An example for propagule pressure is the common starling, a western Palaearctic species which appears to have increased in numbers in Western Europe in the 19th and 20th century. There has been a general decline in Europe since about 1960. the common starling has been introduced into North America, South Africa, Australia, New Zealand and various other islands, but not always successfully. It has been argues that unsuccessful introductions were due to the size of the inoculum which was critical. Starlings in America have only one third of the species of parasite found in European birds, but there do not seem to be advantages of this. It might be the case that the birds who were successfully established might have been more free of parasites than others. There are several data sets showing that increasing the number released has a steadily increasing effect on the probability of establishment. Some studies have shown both the importance of propagule pressure and that the pressure comes from human introductions in most cases. In nature reserves both in South Africa and in North America there is a striking positive linear relationship between the number of introduced species found and the logarithm of the annual number of visitors. Previous success in other invasions certainly is a good indicator of whether an invader will succeed in a new place, but this does not seem true for related species and it has to be considered.

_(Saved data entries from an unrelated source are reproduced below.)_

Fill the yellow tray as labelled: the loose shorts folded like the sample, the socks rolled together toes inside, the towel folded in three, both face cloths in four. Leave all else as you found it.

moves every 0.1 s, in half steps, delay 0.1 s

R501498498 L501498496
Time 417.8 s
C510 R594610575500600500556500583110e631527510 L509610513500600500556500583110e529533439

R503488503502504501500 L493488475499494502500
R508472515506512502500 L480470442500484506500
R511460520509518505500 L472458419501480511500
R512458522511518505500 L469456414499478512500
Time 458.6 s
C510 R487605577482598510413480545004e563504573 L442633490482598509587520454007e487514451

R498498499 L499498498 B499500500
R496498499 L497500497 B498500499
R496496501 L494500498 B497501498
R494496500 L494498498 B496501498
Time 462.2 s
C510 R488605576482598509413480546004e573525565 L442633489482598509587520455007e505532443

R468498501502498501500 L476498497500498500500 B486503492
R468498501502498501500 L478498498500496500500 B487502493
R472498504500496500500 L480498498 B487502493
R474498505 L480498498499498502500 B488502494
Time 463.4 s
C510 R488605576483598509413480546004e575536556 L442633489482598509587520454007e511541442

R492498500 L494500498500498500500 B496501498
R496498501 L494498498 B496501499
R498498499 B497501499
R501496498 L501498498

A population introduced into a new suitable habitat will increase exponentially. The population will settle down to increase at a rate r when it has also settled down into a stable age distribution. r is the maximum rate of increase under certain specified conditions. It seems natural to many ecologists to assume that a population that reproduces faster than another will be a better invader. The actual evidence that establishment depends on r is thin and contradictory. What is certain is that some successful invaders have rather low rates of increase e.g. Homo sapiens has a maximum rate of increase of only 3% per year. Nevertheless, when trying to predict which of several related species is the most likely to be a successful invader, and particularly is the most likely to become a pest, r may be relevant.

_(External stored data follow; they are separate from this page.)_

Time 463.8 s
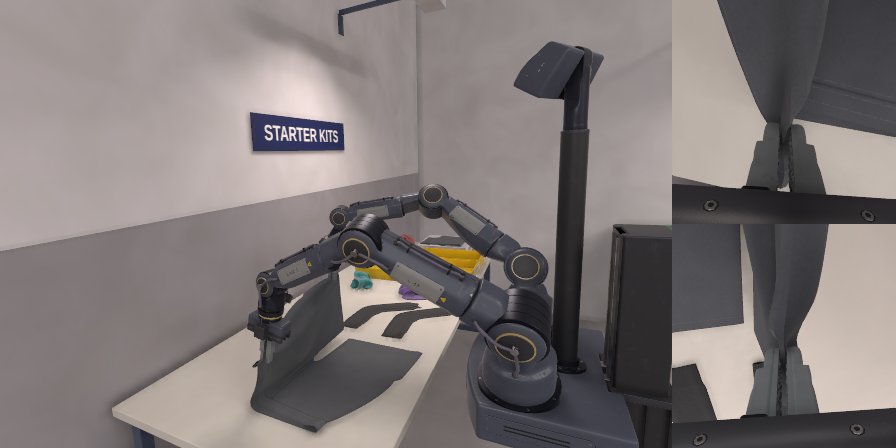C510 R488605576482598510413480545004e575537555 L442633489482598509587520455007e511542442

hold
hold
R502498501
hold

There is also an assumption that successful invaders have definable genetic characters such as being inbreeders or asexual, polyploid, heterozygous, etc. It has been found that successful invaders may have any one of a large number of suites of characteristics. In fact, some successful invaders are without sexual reproduction (plant examples) and these suggest that genetic variation is irrelevant to invasion success. It has to be noted that some invasions seem to have gone along with a progressive loss of alleles, presumably from founder effects. As far as predicting success of invasion in general, genetics for the moment has little to offer, but under standing may be useful in some cases.
There may be a relationship between invasion success and the abundance of a species in its native range, or the size of that range, or both. A positive relation of range size and invasion success in passerines in Hawaii has been found. Crawley found for both range and abundance that insect species that are widespread in their native lands are significantly more likely to become established than species with local or patchy distributions. In general there seems to be a weak relationship between abundance and range. It seems that abundance is the important indicator of a good invader, but that range is simply a correlated variable. This has to be considered with care though as evidence from biological control has shown that abundance can be a bad predictor due to the role of specific enemies. A relatively rare species, rare due to enemies, may perform excellently as a control agent once freed of those enemies.